As I said, a patent pledge can be used to provide additional protections to users of software that the open source license itself does not provide. So if a given project is under a very short permissive license, a group of companies can decide to provide an additional umbrella over the project code through this device. Up to a point, they can also customize the pledge without introducing incompatibility issues that might inhibit the inclusion of the code in question into code subject to other more restrictive licenses.
Several projects employ patent pledges today in addition to their underlying open source licenses. One which I recently helped structure and launch is the OpenDOF Project opted to distribute project code under the ISC License, which is even more brief than the BSD License. The entire license comprises only a copy right notice, a warranty disclaimer, and the following grant language:
Permission to use, copy, modify, and/or distribute this software for any purpose with or without fee is hereby granted, provided that the above copyright notice and this permission notice appear in all copies.
As you can see, while the ISC language is somewhat more explicit about what you can do (“use, modify, and/or distribute for any purpose with or without a fee”) than the BSD License (“Redistribution and use in source and binary forms, with or without modification”) any rights relating to patents are implied rather than stated.
OpenDOF also adopted an IP Policy that includes a “patent non-assertion pledge” that provides explicit language relating to rights that may be only implied under the ISC License. These additional assurances will make future releases of core code more commercially attractive when the same code has been approved under the certification program that the project intends to launch and support.
The patent pledge language included in the OpenDOF IP Policy is detailed and extensive, and you should refer to the policy itself and related information provided by OpenDOF for a full understanding of them. However, the following are excerpts of some of the more fundamental aspects:
Each Pledging Entity [i.e., a code contributor] promises that the Pledging Entity will not bring a Lawsuit or other legal proceeding against any entity for patent infringement under any of its Pledged Patent Claims. .

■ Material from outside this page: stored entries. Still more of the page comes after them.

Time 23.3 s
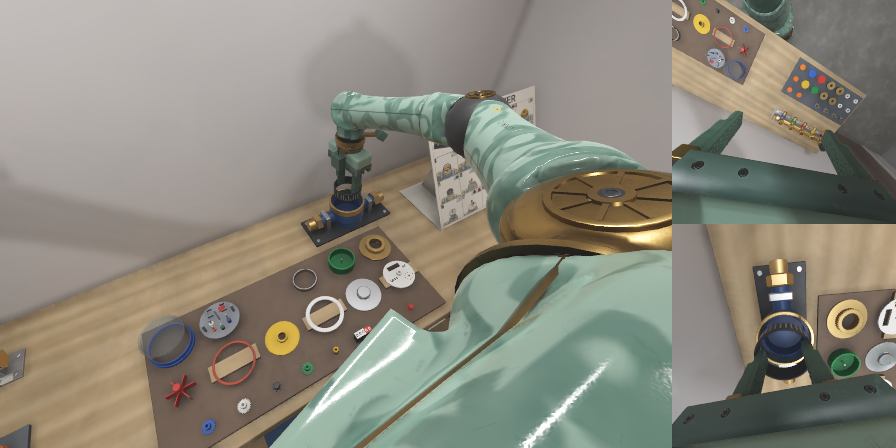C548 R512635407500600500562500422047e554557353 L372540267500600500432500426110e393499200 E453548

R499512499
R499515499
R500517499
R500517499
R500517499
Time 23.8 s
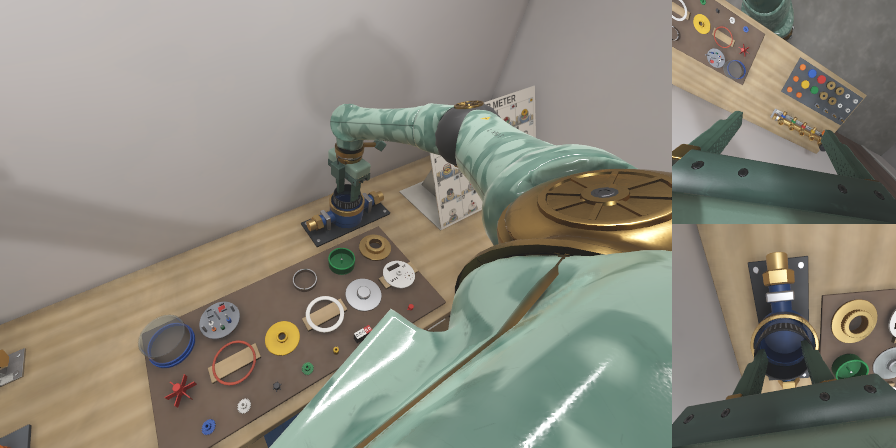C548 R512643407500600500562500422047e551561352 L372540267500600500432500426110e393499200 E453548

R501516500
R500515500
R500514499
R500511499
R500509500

Each entity making the pledge does so solely with respect to its own contributed code, subject to several reservations, expressed as follows:
The preceding Pledge does not apply to any infringement of the Pledged Patent Claims (a) by Contributions made by others, (b) that arises from any modification of the Contribution after its submission by the Contributor, or (c) that arises from combination of the Contribution with other code or hardware.
Each pledge also includes the right to revoke the pledge under certain circumstances, expressed in part as follows:
Each Pledging Entity reserves the right to terminate its Pledge (“Permitted Termination”) with respect to any Pledge Recipient if the Pledge Recipient or any of its Affiliates files a Lawsuit alleging infringement of a patent by Alliance Code in a Compliant Base Implementation, other than a Lawsuit or other legal proceeding that would have been subject to a Pledge but for a Permitted Termination (an “Offensive Claim”).
Just as does the Apache license, the above language allows any and every entity providing a pledge to revoke its pledge with regard to a plaintiff even if it has not itself been sued. Thus, a suit brought against any user is treated as a violation of the conditions of the pledges made by every contributor of code, entitling each of them to terminate its own pledge to the plaintiff.
The moral of the story is that by whatever name – patent pledge, patent non-assertion pledge, or covenant not to sue – this mechanism can provide an attractive, useful and flexible way to augment the rights included an open source license. For that reason, we can expect it to be used with increasing frequency.